His face flushed, a blotch of pink here, a splash of red there. “That’s why I do bad in school.”
“You’re going to have to explain that one to me.”
Jake shrugged. “They always make you write everything, and I can’t write—not like I can show things in pictures. Dad says he had the same problem in school.”
“Until he went to college. The professors at Northwestern said he was the most gifted student they’d had in twenty years.”
Jake flipped his hair back to look at me. “You knew Dad in college?”
“That’s how we met.”
He nodded at me, as if he wanted me to go on. It wasn’t a subject I wanted to pursue, but it at least had Jake out from behind his hair.
“There was a rash of student suicides on campus that semester,” I said. “People were having a hard time dealing with it, so the art department put out a table in the commons with clay on it and offered ‘art catharsis.’”
I’d found it sort of lame at the time, but Jake seemed to be digging it now, so I continued.

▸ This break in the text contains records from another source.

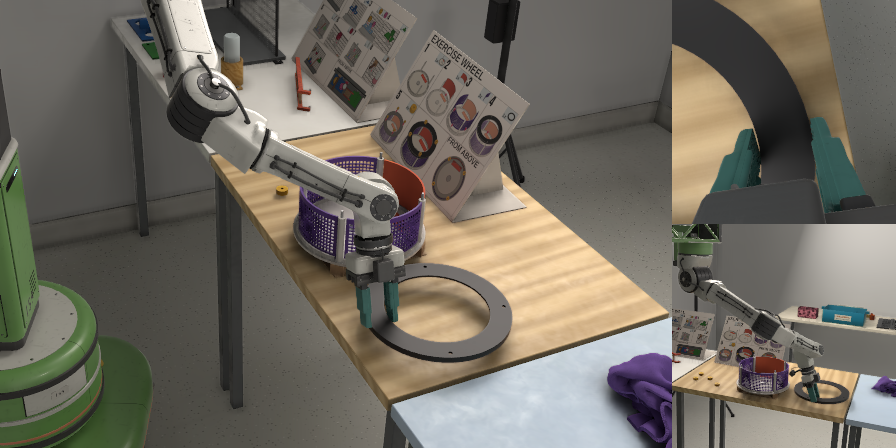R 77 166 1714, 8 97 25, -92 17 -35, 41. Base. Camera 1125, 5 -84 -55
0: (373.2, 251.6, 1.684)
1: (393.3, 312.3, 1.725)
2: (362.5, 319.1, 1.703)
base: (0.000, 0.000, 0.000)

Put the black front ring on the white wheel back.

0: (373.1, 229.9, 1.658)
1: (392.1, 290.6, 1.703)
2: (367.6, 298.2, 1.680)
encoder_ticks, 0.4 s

“I was taking an art class that semester, so I went, and I was sort of poking some holes in a wad of clay when this guy comes up with hair down to here.” I pointed to my shoulder. “And he grabbed a hunk and stuck it on a Coke bottle and made this English bobby. You know what that is?”
“Yeah—cop in London.”
“Right. He made it like a cartoon in three dimensions. Big belly and clown shoes and suspenders. I just stood there watching him—I mean, not just because I thought he was hot—”
“Was it Dad?”
“Uh-huh.”
“Then I don’t want to hear about him being hot, okay?”
“Right. Anyway, after he gave it a billy club behind its back and this huge moustache, like a walrus, he gave it to them to fire it. I said, ‘So you must be an art major,’ and he said no. And he just walked away.” I pondered the memory for a second. “He obviously did not find me hot.”
“Dude.”
“Sorry. So about two weeks later, I’m in class and he comes marching in and goes up to the professor, wanting to know where his sculpture is—you know, like the art department had stolen it or something. I tuned in to the conversation because I still thought—” Jake put his hand up.

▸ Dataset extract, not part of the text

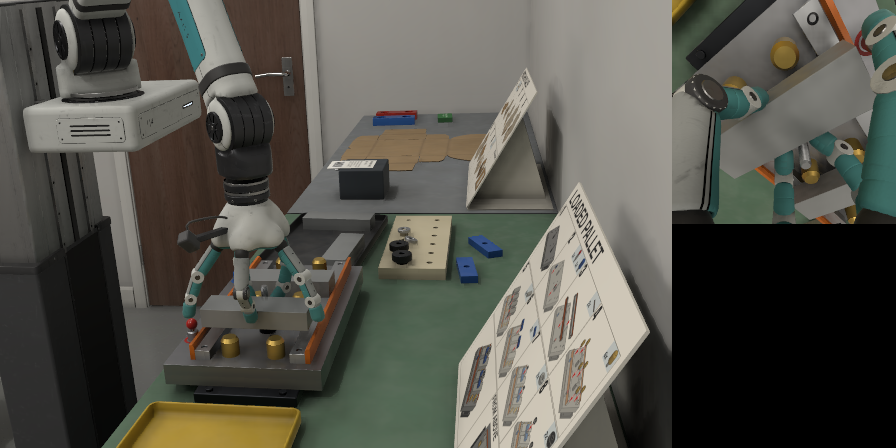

“Anyway, the art professor said he wouldn’t give it back to him until he promised to sign up for sculpting the next semester.” I couldn’t hold back a smile. “So I signed up for it too. I was horrible at it, but your father was obviously so gifted. And then after the first week he stopped coming to class, and the prof asked if anybody knew what was going on with him because he was going to fail the course if he didn’t start showing up. I volunteered to find out.”
“You were, like, stalking him,” Jake said.
The correct response to that was that I always went after what I wanted. But I couldn’t say it. I could barely go on with the story, actually. Only the light in Jake’s eyes, the light I hadn’t seen in him for so long, made me willing to tell anything to keep it there.
“I went to his dorm, and there was all this stuff he’d made. I didn’t get most of it, but I knew the art people would go nuts over it. I helped him take all of it to the department and, like I thought, they were gaga over it. After that, I just stayed on him to keep doing it, keep taking classes, and he finally changed his major.”
I took a long drink of my now-cold coffee, which did nothing for the lump growing in my throat. How long had it been since I’d thought of my supporting Dan in the beginning, when he was a reluctant artist?
I cleared my throat and pointed to the laptop. “So show me the rest.”
Jake licked at his lips and turned to the screen. He had taken several more shots, all of which showed a feel for his subjects that made up for the lack of technical skill. Most of that could be fixed. The more I studied them, the bigger the lump grew, until I couldn’t swallow.